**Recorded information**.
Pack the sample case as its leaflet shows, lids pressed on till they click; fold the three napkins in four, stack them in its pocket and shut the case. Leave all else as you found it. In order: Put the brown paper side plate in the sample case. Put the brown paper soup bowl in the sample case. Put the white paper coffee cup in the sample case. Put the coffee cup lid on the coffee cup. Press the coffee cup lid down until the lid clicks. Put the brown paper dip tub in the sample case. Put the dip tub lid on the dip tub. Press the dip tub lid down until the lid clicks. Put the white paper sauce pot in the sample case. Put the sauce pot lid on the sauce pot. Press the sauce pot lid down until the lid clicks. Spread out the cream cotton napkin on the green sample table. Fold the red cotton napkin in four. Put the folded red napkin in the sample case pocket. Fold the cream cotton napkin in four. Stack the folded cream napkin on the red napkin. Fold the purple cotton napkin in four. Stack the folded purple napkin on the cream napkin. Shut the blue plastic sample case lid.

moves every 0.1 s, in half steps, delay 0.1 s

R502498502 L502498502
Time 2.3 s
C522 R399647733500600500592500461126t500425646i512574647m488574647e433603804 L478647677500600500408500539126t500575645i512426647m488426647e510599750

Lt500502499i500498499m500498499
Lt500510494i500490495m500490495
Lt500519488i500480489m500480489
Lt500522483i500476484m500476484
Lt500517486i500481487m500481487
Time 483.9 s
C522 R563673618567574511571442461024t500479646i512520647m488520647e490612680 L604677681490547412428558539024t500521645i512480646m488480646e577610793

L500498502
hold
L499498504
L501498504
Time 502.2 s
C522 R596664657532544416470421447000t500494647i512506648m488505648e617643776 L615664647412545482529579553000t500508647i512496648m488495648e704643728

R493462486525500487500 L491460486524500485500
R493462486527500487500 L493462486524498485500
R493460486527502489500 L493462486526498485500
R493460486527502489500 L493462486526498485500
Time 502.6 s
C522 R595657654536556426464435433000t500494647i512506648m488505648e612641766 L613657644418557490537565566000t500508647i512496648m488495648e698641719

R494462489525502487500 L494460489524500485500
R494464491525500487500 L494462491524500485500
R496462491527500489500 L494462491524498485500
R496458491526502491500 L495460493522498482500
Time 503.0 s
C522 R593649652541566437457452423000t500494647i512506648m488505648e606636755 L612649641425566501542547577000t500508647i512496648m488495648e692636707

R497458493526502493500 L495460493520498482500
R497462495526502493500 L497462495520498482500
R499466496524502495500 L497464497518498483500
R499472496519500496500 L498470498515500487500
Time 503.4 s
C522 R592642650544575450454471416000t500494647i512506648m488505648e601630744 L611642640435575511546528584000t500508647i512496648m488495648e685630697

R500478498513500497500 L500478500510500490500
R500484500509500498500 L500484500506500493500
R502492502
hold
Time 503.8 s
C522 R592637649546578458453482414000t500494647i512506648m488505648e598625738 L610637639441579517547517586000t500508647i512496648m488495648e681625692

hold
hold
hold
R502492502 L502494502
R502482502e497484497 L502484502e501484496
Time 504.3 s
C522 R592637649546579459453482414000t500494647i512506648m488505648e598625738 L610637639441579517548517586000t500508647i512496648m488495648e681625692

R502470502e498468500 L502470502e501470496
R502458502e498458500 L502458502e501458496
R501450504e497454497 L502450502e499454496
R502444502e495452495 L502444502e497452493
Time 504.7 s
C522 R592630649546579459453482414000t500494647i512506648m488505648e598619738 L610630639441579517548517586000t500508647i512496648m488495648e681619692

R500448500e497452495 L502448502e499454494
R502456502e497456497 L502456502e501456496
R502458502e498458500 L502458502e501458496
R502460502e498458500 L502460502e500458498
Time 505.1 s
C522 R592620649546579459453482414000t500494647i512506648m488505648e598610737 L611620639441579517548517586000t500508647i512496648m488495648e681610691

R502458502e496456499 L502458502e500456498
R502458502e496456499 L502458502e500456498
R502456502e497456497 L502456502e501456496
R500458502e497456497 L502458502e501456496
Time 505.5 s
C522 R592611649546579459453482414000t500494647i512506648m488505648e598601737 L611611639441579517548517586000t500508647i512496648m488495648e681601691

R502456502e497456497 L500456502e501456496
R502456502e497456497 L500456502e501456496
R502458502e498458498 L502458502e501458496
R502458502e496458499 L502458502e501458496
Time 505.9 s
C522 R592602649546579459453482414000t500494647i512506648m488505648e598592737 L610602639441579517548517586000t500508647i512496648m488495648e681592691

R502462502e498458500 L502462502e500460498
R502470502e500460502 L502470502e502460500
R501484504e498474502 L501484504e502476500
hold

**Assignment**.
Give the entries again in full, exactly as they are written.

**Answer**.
Pack the sample case as its leaflet shows, lids pressed on till they click; fold the three napkins in four, stack them in its pocket and shut the case. Leave all else as you found it. In order: Put the brown paper side plate in the sample case. Put the brown paper soup bowl in the sample case. Put the white paper coffee cup in the sample case. Put the coffee cup lid on the coffee cup. Press the coffee cup lid down until the lid clicks. Put the brown paper dip tub in the sample case. Put the dip tub lid on the dip tub. Press the dip tub lid down until the lid clicks. Put the white paper sauce pot in the sample case. Put the sauce pot lid on the sauce pot. Press the sauce pot lid down until the lid clicks. Spread out the cream cotton napkin on the green sample table. Fold the red cotton napkin in four. Put the folded red napkin in the sample case pocket. Fold the cream cotton napkin in four. Stack the folded cream napkin on the red napkin. Fold the purple cotton napkin in four. Stack the folded purple napkin on the cream napkin. Shut the blue plastic sample case lid.

moves every 0.1 s, in half steps, delay 0.1 s

R502498502 L502498502
Time 2.3 s
C522 R399647733500600500592500461126t500425646i512574647m488574647e433603804 L478647677500600500408500539126t500575645i512426647m488426647e510599750

Lt500502499i500498499m500498499
Lt500510494i500490495m500490495
Lt500519488i500480489m500480489
Lt500522483i500476484m500476484
Lt500517486i500481487m500481487
Time 483.9 s
C522 R563673618567574511571442461024t500479646i512520647m488520647e490612680 L604677681490547412428558539024t500521645i512480646m488480646e577610793

L500498502
hold
L499498504
L501498504
Time 502.2 s
C522 R596664657532544416470421447000t500494647i512506648m488505648e617643776 L615664647412545482529579553000t500508647i512496648m488495648e704643728

R493462486525500487500 L491460486524500485500
R493462486527500487500 L493462486524498485500
R493460486527502489500 L493462486526498485500
R493460486527502489500 L493462486526498485500
Time 502.6 s
C522 R595657654536556426464435433000t500494647i512506648m488505648e612641766 L613657644418557490537565566000t500508647i512496648m488495648e698641719

R494462489525502487500 L494460489524500485500
R494464491525500487500 L494462491524500485500
R496462491527500489500 L494462491524498485500
R496458491526502491500 L495460493522498482500
Time 503.0 s
C522 R593649652541566437457452423000t500494647i512506648m488505648e606636755 L612649641425566501542547577000t500508647i512496648m488495648e692636707

R497458493526502493500 L495460493520498482500
R497462495526502493500 L497462495520498482500
R499466496524502495500 L497464497518498483500
R499472496519500496500 L498470498515500487500
Time 503.4 s
C522 R592642650544575450454471416000t500494647i512506648m488505648e601630744 L611642640435575511546528584000t500508647i512496648m488495648e685630697

R500478498513500497500 L500478500510500490500
R500484500509500498500 L500484500506500493500
R502492502
hold
Time 503.8 s
C522 R592637649546578458453482414000t500494647i512506648m488505648e598625738 L610637639441579517547517586000t500508647i512496648m488495648e681625692

hold
hold
hold
R502492502 L502494502
R502482502e497484497 L502484502e501484496
Time 504.3 s
C522 R592637649546579459453482414000t500494647i512506648m488505648e598625738 L610637639441579517548517586000t500508647i512496648m488495648e681625692

R502470502e498468500 L502470502e501470496
R502458502e498458500 L502458502e501458496
R501450504e497454497 L502450502e499454496
R502444502e495452495 L502444502e497452493
Time 504.7 s
C522 R592630649546579459453482414000t500494647i512506648m488505648e598619738 L610630639441579517548517586000t500508647i512496648m488495648e681619692

R500448500e497452495 L502448502e499454494
R502456502e497456497 L502456502e501456496
R502458502e498458500 L502458502e501458496
R502460502e498458500 L502460502e500458498
Time 505.1 s
C522 R592620649546579459453482414000t500494647i512506648m488505648e598610737 L611620639441579517548517586000t500508647i512496648m488495648e681610691

R502458502e496456499 L502458502e500456498
R502458502e496456499 L502458502e500456498
R502456502e497456497 L502456502e501456496
R500458502e497456497 L502458502e501456496
Time 505.5 s
C522 R592611649546579459453482414000t500494647i512506648m488505648e598601737 L611611639441579517548517586000t500508647i512496648m488495648e681601691

R502456502e497456497 L500456502e501456496
R502456502e497456497 L500456502e501456496
R502458502e498458498 L502458502e501458496
R502458502e496458499 L502458502e501458496
Time 505.9 s
C522 R592602649546579459453482414000t500494647i512506648m488505648e598592737 L610602639441579517548517586000t500508647i512496648m488495648e681592691

R502462502e498458500 L502462502e500460498
R502470502e500460502 L502470502e502460500
R501484504e498474502 L501484504e502476500
hold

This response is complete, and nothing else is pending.